Die Ansprache: Tuchel suchte sofort den persönlichen Draht, über Einzelgespräche - oder einen liebevollen Tritt in den Hintern bei Leroy Sané und Benjamin Pavard. Nun redete er seine Profis öffentlich stark. "Das Team hat ein unglaubliches Potenzial, kann unfassbare Wucht haben. Es sind viele Spieler im Kader, die ich mal trainieren wollte. Ich habe der Mannschaft gesagt, dass ich mich wirklich auf jeden Einzelnen freue." Das schafft trotz des Konkurrenzkampfes ein gutes Gefühl.

Die Nachsicht: Alle Profis bekamen uneingeschränkten Vertrauensvorschuss. Auch Joshua Kimmich und Leon Goretzka, die sich sehr herzlich bei Nagelsmann, mit dem sie sehr eng waren, bedankt hatten. "Das ist total okay, die Enttäuschung verständlich", so Tuchel: "Joshua ist ein Spieler, der den FC Bayern verkörpert - und zusammen mit Manuel Neuer und Thomas Müller ein sehr wichtiger Spieler. Es ist ein Geschenk, mit solchen Spielern zusammenzuarbeiten. Ich habe keine Vorbehalte gespürt."

Das Gespür für Hoeneß: Erneut unterstrich er die Bedeutung von Ehrenpräsident Uli Hoeneß. "Es war mir ein großes Anliegen, mit ihm zu sprechen. Ich wollte ihm sagen, dass ich mein Bestes gebe, um auf seinen Klub aufzupassen. Der FC Bayern ist Uli Hoeneß und Uli Hoeneß ist der FC Bayern. Im Alltag sind andere meine Ansprechpartner, und damit fühle ich mich wohl." Er meinte Sportvorstand Hasan Salihamidzic und Marco Neppe, den Technischen Direktor.
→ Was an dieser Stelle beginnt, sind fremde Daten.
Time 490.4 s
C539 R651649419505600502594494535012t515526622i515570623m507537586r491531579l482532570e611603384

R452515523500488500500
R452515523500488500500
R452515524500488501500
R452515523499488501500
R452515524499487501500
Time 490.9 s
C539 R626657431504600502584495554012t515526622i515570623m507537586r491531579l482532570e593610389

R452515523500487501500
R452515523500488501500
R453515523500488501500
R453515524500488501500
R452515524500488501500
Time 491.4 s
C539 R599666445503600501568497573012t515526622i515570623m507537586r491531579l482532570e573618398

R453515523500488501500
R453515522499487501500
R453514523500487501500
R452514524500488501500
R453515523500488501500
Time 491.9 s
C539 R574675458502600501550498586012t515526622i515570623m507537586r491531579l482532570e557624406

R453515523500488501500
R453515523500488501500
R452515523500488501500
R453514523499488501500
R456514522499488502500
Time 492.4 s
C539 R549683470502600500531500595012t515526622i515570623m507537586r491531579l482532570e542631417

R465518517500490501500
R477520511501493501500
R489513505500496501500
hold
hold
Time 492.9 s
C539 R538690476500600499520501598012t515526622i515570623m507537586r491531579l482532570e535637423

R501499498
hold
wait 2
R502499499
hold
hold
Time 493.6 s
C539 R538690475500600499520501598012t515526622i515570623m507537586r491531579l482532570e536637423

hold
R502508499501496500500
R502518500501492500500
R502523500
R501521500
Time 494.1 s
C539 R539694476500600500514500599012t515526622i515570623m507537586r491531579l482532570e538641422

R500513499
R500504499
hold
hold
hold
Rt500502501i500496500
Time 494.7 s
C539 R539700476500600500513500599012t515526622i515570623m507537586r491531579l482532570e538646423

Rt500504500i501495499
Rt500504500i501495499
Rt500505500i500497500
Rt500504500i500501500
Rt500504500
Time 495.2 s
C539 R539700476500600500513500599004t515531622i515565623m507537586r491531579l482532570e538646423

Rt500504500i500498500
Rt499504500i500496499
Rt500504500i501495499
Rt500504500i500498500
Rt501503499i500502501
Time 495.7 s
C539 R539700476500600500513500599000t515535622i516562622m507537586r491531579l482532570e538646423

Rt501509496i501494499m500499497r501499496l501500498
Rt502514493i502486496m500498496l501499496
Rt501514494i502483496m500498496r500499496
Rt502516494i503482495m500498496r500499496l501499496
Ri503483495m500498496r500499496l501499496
Die Feinfühligkeit: Während sich Nagelsmann des Öfteren, meist nicht mal in böser Absicht, bei Themen zu anderen Vereinen (FC Barcelona, Tottenhams Ex-Trainer Conte, etc.) verbal verzettelte, blieb Tuchel angesprochen auf seine BVB-Zeit (2015-2017) und das Zerwürfnis, das zu seinem Aus nach zwei Jahren führte, cool: "Das Verhältnis hat geruht - und wie so oft glätten sich mit viel Ruhe die Wogen." In der Gegenwart beginnen mit dem Duell gegen den BVB "die Wochen der Wahrheit". Das Spiel sei, so Tuchel, "ein großes Match, das hat auf jeden Fall Signalwirkung".